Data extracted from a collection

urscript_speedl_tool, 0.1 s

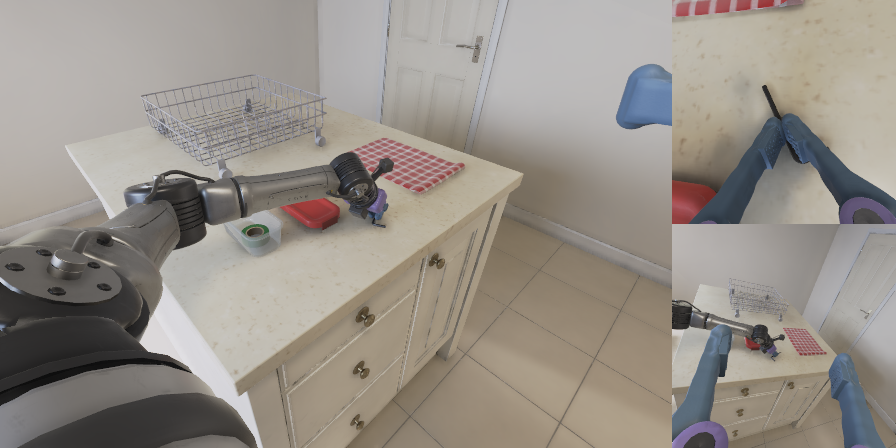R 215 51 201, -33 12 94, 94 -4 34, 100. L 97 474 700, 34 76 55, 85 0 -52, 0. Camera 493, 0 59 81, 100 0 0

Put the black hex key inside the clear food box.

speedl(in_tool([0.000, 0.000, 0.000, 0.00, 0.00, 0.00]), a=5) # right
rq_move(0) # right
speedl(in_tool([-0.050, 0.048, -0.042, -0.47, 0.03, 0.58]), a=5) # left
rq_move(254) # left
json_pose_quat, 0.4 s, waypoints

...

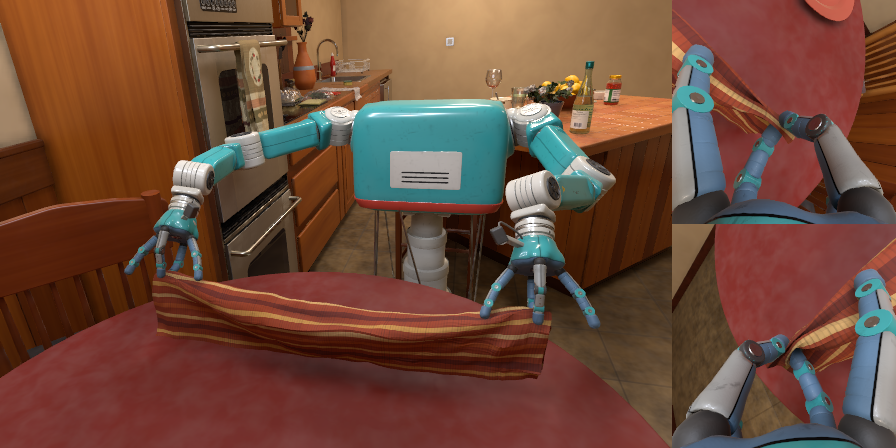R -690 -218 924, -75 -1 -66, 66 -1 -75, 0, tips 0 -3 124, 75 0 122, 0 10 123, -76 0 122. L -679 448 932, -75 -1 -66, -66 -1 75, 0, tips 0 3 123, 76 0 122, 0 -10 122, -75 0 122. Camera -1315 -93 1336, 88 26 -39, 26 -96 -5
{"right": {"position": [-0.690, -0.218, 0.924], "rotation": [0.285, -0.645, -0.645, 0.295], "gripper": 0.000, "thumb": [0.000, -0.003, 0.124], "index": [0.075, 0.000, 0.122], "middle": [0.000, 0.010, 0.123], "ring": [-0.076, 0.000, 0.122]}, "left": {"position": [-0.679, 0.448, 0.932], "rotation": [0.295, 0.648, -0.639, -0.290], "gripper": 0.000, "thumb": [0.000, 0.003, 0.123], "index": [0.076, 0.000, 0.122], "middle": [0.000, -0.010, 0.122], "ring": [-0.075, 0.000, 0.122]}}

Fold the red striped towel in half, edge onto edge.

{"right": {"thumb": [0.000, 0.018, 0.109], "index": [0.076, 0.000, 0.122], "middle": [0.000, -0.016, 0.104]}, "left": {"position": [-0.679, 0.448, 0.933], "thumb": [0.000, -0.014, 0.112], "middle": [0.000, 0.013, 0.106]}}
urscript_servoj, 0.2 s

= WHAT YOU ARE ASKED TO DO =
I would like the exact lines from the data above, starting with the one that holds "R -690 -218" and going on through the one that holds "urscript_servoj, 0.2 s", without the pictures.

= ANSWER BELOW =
R -690 -218 924, -75 -1 -66, 66 -1 -75, 0, tips 0 -3 124, 75 0 122, 0 10 123, -76 0 122. L -679 448 932, -75 -1 -66, -66 -1 75, 0, tips 0 3 123, 76 0 122, 0 -10 122, -75 0 122. Camera -1315 -93 1336, 88 26 -39, 26 -96 -5
{"right": {"position": [-0.690, -0.218, 0.924], "rotation": [0.285, -0.645, -0.645, 0.295], "gripper": 0.000, "thumb": [0.000, -0.003, 0.124], "index": [0.075, 0.000, 0.122], "middle": [0.000, 0.010, 0.123], "ring": [-0.076, 0.000, 0.122]}, "left": {"position": [-0.679, 0.448, 0.932], "rotation": [0.295, 0.648, -0.639, -0.290], "gripper": 0.000, "thumb": [0.000, 0.003, 0.123], "index": [0.076, 0.000, 0.122], "middle": [0.000, -0.010, 0.122], "ring": [-0.075, 0.000, 0.122]}}

Fold the red striped towel in half, edge onto edge.

{"right": {"thumb": [0.000, 0.018, 0.109], "index": [0.076, 0.000, 0.122], "middle": [0.000, -0.016, 0.104]}, "left": {"position": [-0.679, 0.448, 0.933], "thumb": [0.000, -0.014, 0.112], "middle": [0.000, 0.013, 0.106]}}
urscript_servoj, 0.2 s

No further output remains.